A DIFFERENT KIND OF WAR
THE GREAT robot land battles of the sci-fi writers aren’t far off, it was reported in papers last week. And we don’t have to look any further than Ukraine to see their birth.
For Kyiv is already using experimental robot tanks equipped with machine guns in the front line against Russian forces. But this isn’t just about armoured cars and tanks. Some will soon be humanoid soldiers of AI intelligence coming off production lines who are capable of close combat. Both Russia and Ukraine have been working on them and so too have the Americans, French and British.
Pictures and videos already reveal Ukraine’s new robot tanks rumbling into the fray. Kitted out with a machine gun or robotic combat turret, they drive out nasty pockets of resistance.

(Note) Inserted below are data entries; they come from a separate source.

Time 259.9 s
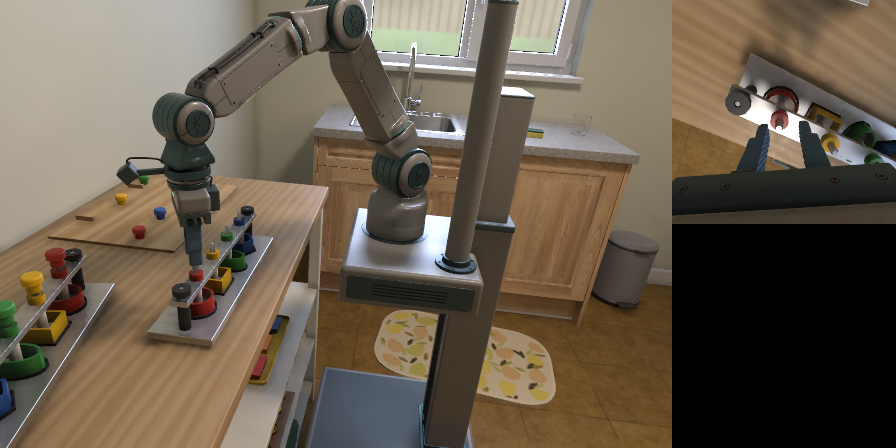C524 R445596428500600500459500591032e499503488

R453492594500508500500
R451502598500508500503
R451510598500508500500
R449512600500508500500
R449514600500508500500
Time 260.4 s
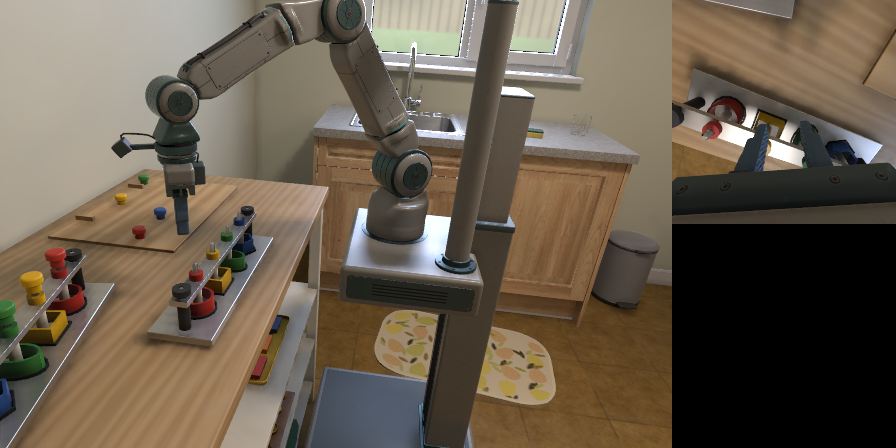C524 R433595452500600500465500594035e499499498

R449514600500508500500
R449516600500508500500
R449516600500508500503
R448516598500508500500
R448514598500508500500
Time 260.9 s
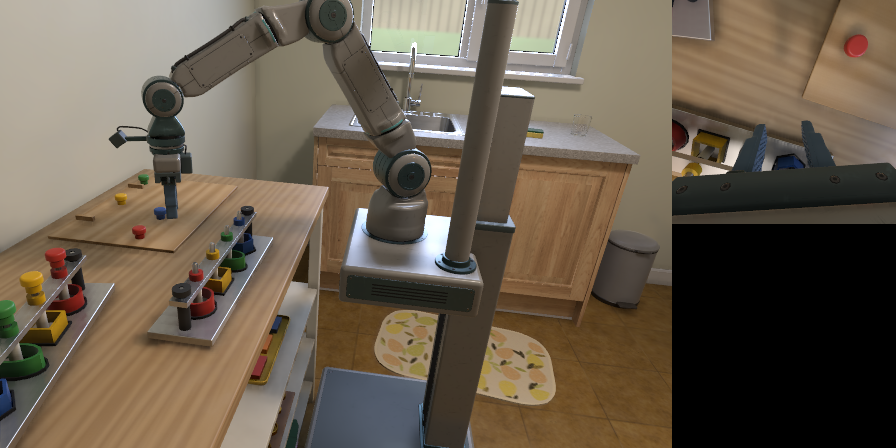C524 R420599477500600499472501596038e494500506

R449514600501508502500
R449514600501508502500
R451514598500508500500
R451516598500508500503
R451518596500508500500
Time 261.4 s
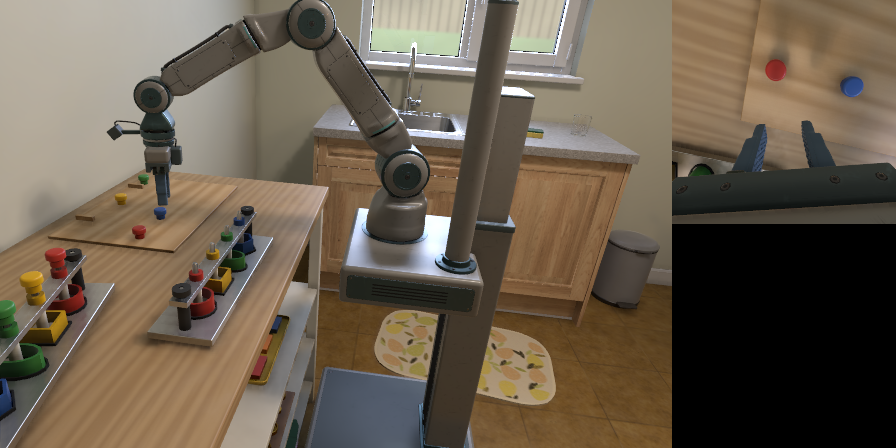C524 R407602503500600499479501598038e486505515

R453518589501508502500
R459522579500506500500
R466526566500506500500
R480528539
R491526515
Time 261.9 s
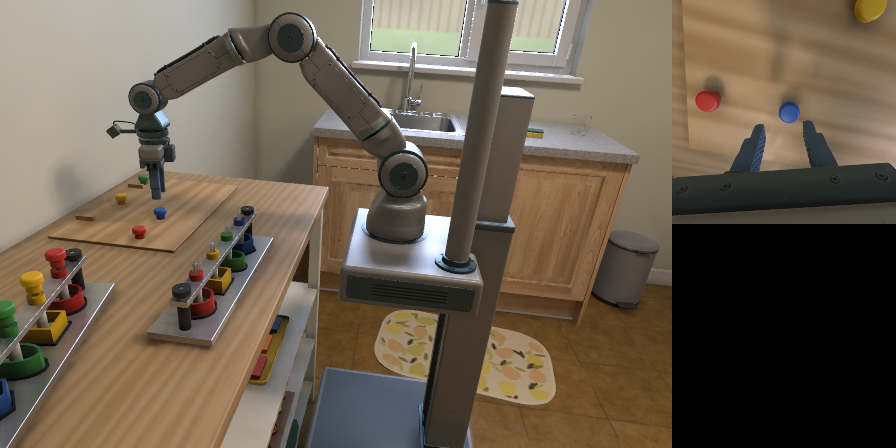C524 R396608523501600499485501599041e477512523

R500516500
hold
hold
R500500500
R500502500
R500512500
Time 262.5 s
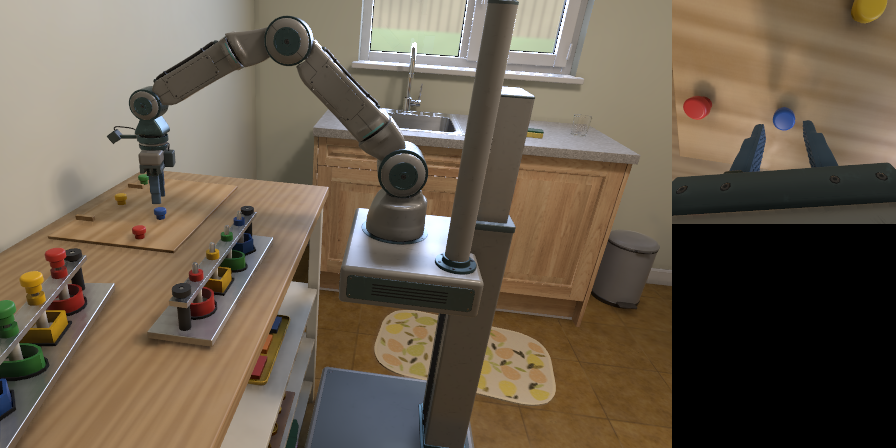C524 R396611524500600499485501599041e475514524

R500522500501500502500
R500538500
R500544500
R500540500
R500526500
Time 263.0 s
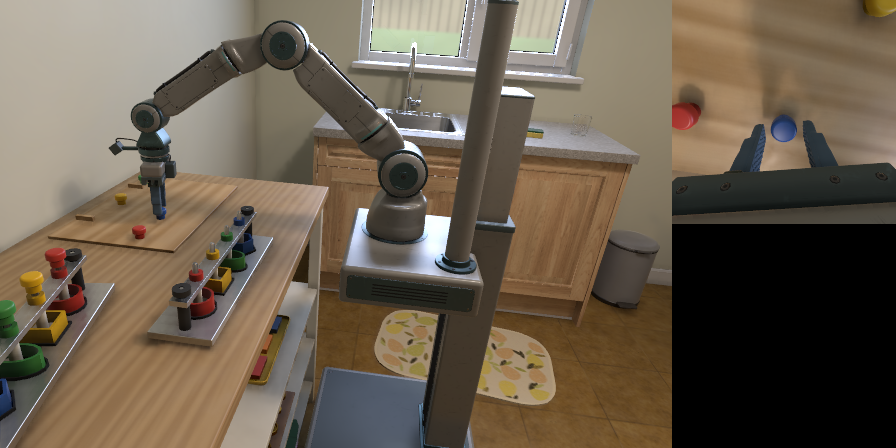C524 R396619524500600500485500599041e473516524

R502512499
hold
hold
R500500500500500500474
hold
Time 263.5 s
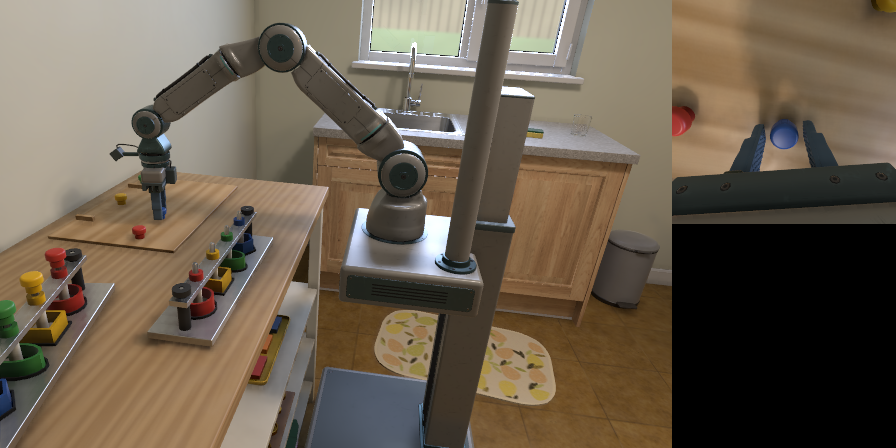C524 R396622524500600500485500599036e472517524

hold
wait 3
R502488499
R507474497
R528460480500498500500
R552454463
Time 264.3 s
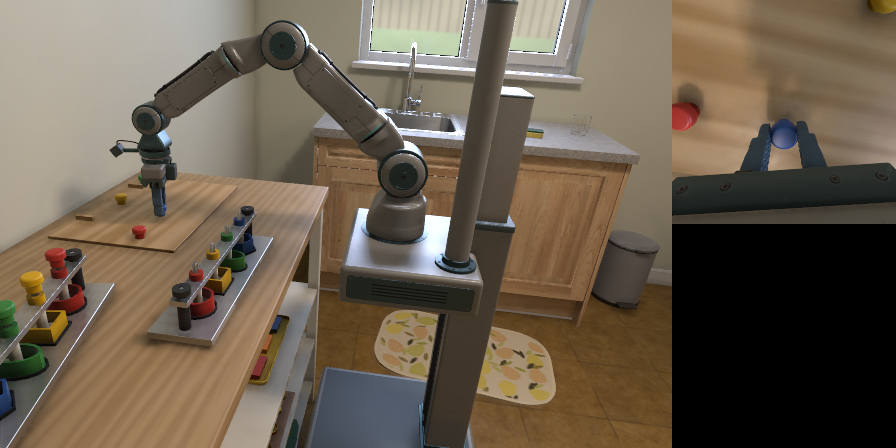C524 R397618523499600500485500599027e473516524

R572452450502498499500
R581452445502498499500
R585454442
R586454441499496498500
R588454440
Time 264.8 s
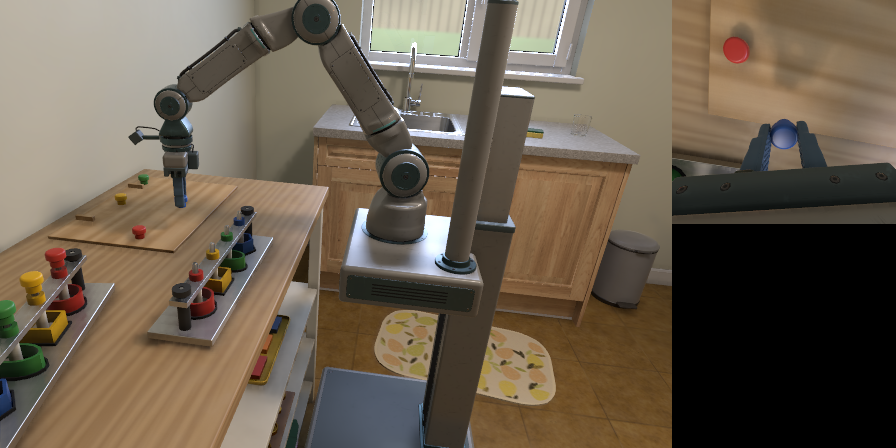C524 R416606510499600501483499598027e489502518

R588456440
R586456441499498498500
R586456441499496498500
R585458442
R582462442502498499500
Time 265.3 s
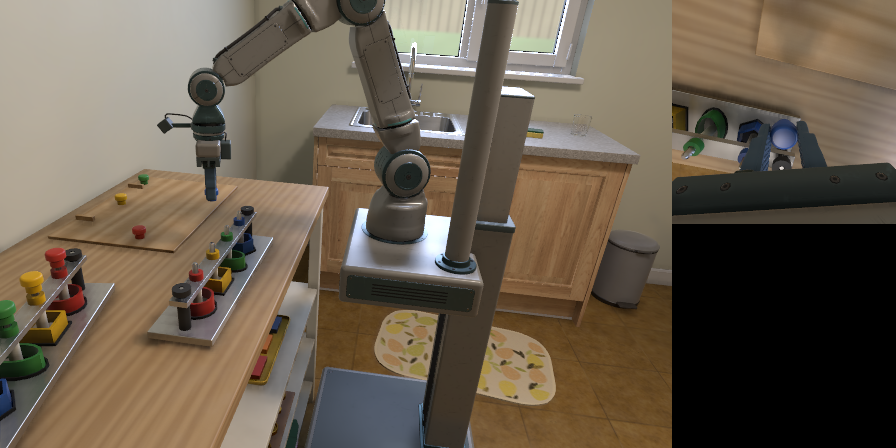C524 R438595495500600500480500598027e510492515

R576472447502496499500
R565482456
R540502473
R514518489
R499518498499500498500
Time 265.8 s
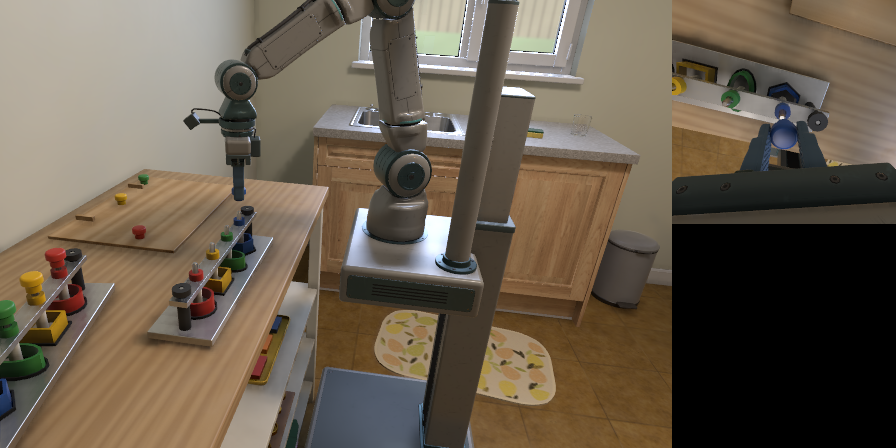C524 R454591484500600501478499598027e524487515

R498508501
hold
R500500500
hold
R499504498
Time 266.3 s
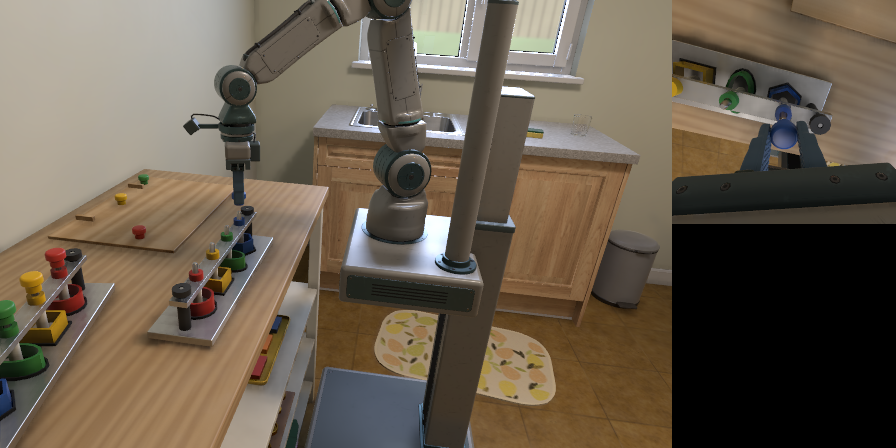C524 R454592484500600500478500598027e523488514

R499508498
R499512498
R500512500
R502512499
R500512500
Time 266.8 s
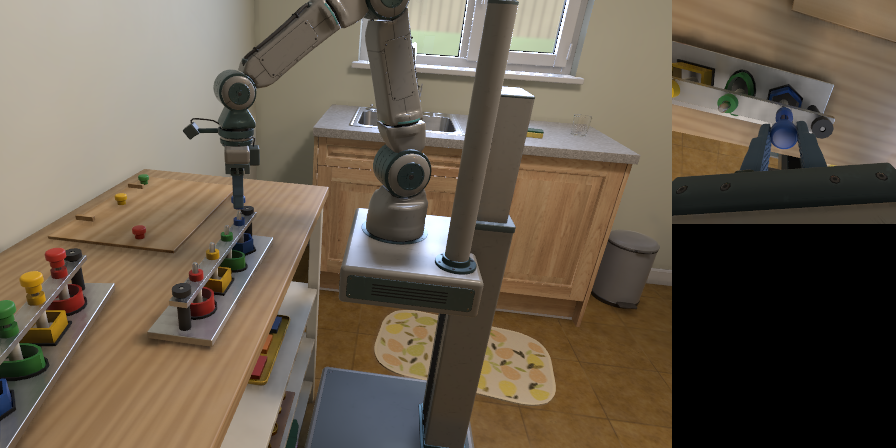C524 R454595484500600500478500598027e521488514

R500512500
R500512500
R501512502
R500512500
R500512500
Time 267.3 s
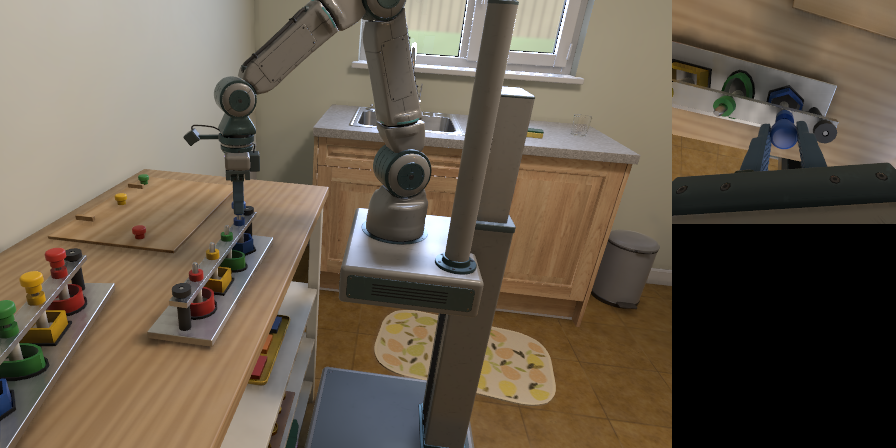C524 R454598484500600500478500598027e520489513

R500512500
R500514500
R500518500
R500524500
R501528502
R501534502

They move at a brisk pace too, about 12 miles an hour through thickets. But it won’t be long before the necks of the enemy will be held in the iron gloves of AI Special Forces.
THE IDEA STINKS!!

Sewage pipes above ground in Northampton
CAN you imagine your neighbours’ home sewage pipe being installed outside your front door — above ground! That’s what happened to unlucky council taxpayers in Stanton Cross, Wellington, Northants, the Northampton Telegraph reports.
The structure will allow repairs to take place on the underground pipe connecting local roads, where a leak is detected. Hopefully the pipe will be replaced later in the year.
One resident said: "It's an absolute eyesore and sometimes it really does smell, especially if the wind is going in your direction."